Карл Великий - страница 11
Это заимствование из римских обычаев, отправная точка того, что было наиболее оригинальным в политическом строе Средневековья, то есть вассалитета и феодализма, стало прямой причиной социального кризиса, из которого должна была выйти каролингская мощь. Оно создало аристократию, которой не было у народов вторжения. Салический человек, действительно, заключал с выбранным вождём личные обязательства совершенно нового характера, в пределах и на срок блага или бенефиция (beneficium), который он от него получал. Таким образом, гражданское равенство исчезло. Бенефициары великих леудов оказывались, хотя и не теряя статуса, фактически отодвинутыми на один ранг в государстве, и отдельная власть, власть их обязателей, вставала между ними и верховной властью.
Такая революция, последствия которой для судеб королевства мы увидим далее, была следствием и стала активной причиной исчезновения аллодов в классе второстепенных воинов. Доходы скромного имущества не могли долго покрывать расходы на далёкие экспедиции, постоянно возобновляемые для расширения или защиты меровингской монархии. Единственным средством для большинства свободных людей обеспечить себе необходимые ресурсы было отказаться от своего наследства в пользу какого-нибудь богатого собственника, который оставлял им пользование, но на условиях и с обременениями обычных бенефициев, и который, с этого момента, зачисляя их в свою свиту, должен был сам обеспечивать их снаряжение и содержание в походах. Счастливы ещё те, кто вовремя соглашался на эту жертву, чтобы избежать полного разорения, которое погрузило бы их в полурабское состояние колоната.
Вот как в политическом строе, основанном на социальном равенстве, тысячи изначально независимых существ постепенно поглощались, так сказать, элитой более значительных личностей. Затем, становясь всё более распространённым, отказ от изначальной независимости почти превратился в закон. Ибо, после того как великие люди народа приобрели союзников по необходимости, они поднялись до столь грозного превосходства, что любой, кто не чувствовал себя в силах соперничать с могущественным соседом, находил безопасность только под его покровительством. Добровольное подчинение слабого более сильному поставило подопечного в клиентелу патрона, на тот же уровень, что и настоящих бенефициаров, и завершило формирование аристократии, каждый член которой представлял собой коллектив граждан, более или менее подчинённых его власти, и управлял почти без контроля частью национальной территории.

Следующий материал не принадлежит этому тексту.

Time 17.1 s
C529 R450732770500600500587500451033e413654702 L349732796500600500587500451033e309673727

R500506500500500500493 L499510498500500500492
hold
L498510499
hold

Сила вещей, таким образом, вернула этот режим исчезновения среднего класса и чрезмерной концентрации собственности, который священник Сальвиан9 описывал незадолго до великих нашествий как один из пагубных симптомов распада римского мира.
Превосходство патрициата времен Империи полностью возродилось, скорее усиленное, чем ослабленное, в аристократии франков. Безусловно, социальная опасность не была бы меньшей, чем во времена Сальвиана, если бы возрождающаяся аристократия лишь давила на остальную нацию, подобно древнему патрициату, который сам был игрушкой в руках коррумпированного сената и деспотизма Цезарей. Однако, по крайней мере, логика, если не справедливость, управляла новым порядком вещей. Владельцы крупной собственности обладали властью в той же мере, что и богатством: именно они создавали законы в национальном собрании и в конечном итоге подчинили себе королевскую власть.